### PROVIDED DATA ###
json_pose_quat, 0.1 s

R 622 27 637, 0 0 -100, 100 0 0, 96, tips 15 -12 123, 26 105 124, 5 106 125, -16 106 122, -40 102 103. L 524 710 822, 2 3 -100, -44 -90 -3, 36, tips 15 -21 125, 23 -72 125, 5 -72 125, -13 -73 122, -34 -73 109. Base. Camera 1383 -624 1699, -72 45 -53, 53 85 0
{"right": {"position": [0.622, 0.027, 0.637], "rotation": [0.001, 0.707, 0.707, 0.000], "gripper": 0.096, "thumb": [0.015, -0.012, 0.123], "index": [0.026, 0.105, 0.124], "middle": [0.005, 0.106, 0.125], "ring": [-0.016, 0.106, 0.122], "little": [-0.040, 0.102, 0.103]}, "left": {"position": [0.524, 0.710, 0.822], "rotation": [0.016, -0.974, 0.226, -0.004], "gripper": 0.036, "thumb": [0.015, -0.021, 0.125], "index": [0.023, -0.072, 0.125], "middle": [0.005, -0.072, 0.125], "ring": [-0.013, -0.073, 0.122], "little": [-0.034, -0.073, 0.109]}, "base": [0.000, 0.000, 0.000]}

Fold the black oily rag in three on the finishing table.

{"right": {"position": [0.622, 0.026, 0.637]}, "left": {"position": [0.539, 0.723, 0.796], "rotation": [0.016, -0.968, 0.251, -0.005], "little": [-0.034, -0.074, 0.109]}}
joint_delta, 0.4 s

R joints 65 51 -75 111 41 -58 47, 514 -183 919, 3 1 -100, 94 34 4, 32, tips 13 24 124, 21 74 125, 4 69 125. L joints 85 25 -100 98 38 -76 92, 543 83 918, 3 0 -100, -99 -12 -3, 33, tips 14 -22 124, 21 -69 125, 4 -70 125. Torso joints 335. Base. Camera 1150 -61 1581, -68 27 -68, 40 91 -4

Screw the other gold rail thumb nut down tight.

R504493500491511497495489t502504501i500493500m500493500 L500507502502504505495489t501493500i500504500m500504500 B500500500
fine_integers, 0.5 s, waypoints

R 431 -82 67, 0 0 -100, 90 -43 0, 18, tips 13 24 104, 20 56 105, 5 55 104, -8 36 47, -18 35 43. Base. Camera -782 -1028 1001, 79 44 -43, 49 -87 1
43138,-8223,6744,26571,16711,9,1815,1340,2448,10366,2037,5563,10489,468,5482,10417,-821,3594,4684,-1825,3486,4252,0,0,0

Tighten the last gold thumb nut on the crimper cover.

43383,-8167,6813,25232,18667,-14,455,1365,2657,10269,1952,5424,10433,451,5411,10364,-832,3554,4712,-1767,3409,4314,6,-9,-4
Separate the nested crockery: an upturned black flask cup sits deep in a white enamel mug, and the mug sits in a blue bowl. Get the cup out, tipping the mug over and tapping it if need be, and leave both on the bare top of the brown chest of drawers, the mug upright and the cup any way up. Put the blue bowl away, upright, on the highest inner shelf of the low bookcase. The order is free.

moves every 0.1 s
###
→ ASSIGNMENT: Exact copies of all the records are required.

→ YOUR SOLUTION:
json_pose_quat, 0.1 s

R 622 27 637, 0 0 -100, 100 0 0, 96, tips 15 -12 123, 26 105 124, 5 106 125, -16 106 122, -40 102 103. L 524 710 822, 2 3 -100, -44 -90 -3, 36, tips 15 -21 125, 23 -72 125, 5 -72 125, -13 -73 122, -34 -73 109. Base. Camera 1383 -624 1699, -72 45 -53, 53 85 0
{"right": {"position": [0.622, 0.027, 0.637], "rotation": [0.001, 0.707, 0.707, 0.000], "gripper": 0.096, "thumb": [0.015, -0.012, 0.123], "index": [0.026, 0.105, 0.124], "middle": [0.005, 0.106, 0.125], "ring": [-0.016, 0.106, 0.122], "little": [-0.040, 0.102, 0.103]}, "left": {"position": [0.524, 0.710, 0.822], "rotation": [0.016, -0.974, 0.226, -0.004], "gripper": 0.036, "thumb": [0.015, -0.021, 0.125], "index": [0.023, -0.072, 0.125], "middle": [0.005, -0.072, 0.125], "ring": [-0.013, -0.073, 0.122], "little": [-0.034, -0.073, 0.109]}, "base": [0.000, 0.000, 0.000]}

Fold the black oily rag in three on the finishing table.

{"right": {"position": [0.622, 0.026, 0.637]}, "left": {"position": [0.539, 0.723, 0.796], "rotation": [0.016, -0.968, 0.251, -0.005], "little": [-0.034, -0.074, 0.109]}}
joint_delta, 0.4 s

R joints 65 51 -75 111 41 -58 47, 514 -183 919, 3 1 -100, 94 34 4, 32, tips 13 24 124, 21 74 125, 4 69 125. L joints 85 25 -100 98 38 -76 92, 543 83 918, 3 0 -100, -99 -12 -3, 33, tips 14 -22 124, 21 -69 125, 4 -70 125. Torso joints 335. Base. Camera 1150 -61 1581, -68 27 -68, 40 91 -4

Screw the other gold rail thumb nut down tight.

R504493500491511497495489t502504501i500493500m500493500 L500507502502504505495489t501493500i500504500m500504500 B500500500
fine_integers, 0.5 s, waypoints

R 431 -82 67, 0 0 -100, 90 -43 0, 18, tips 13 24 104, 20 56 105, 5 55 104, -8 36 47, -18 35 43. Base. Camera -782 -1028 1001, 79 44 -43, 49 -87 1
43138,-8223,6744,26571,16711,9,1815,1340,2448,10366,2037,5563,10489,468,5482,10417,-821,3594,4684,-1825,3486,4252,0,0,0

Tighten the last gold thumb nut on the crimper cover.

43383,-8167,6813,25232,18667,-14,455,1365,2657,10269,1952,5424,10433,451,5411,10364,-832,3554,4712,-1767,3409,4314,6,-9,-4
Separate the nested crockery: an upturned black flask cup sits deep in a white enamel mug, and the mug sits in a blue bowl. Get the cup out, tipping the mug over and tapping it if need be, and leave both on the bare top of the brown chest of drawers, the mug upright and the cup any way up. Put the blue bowl away, upright, on the highest inner shelf of the low bookcase. The order is free.

moves every 0.1 s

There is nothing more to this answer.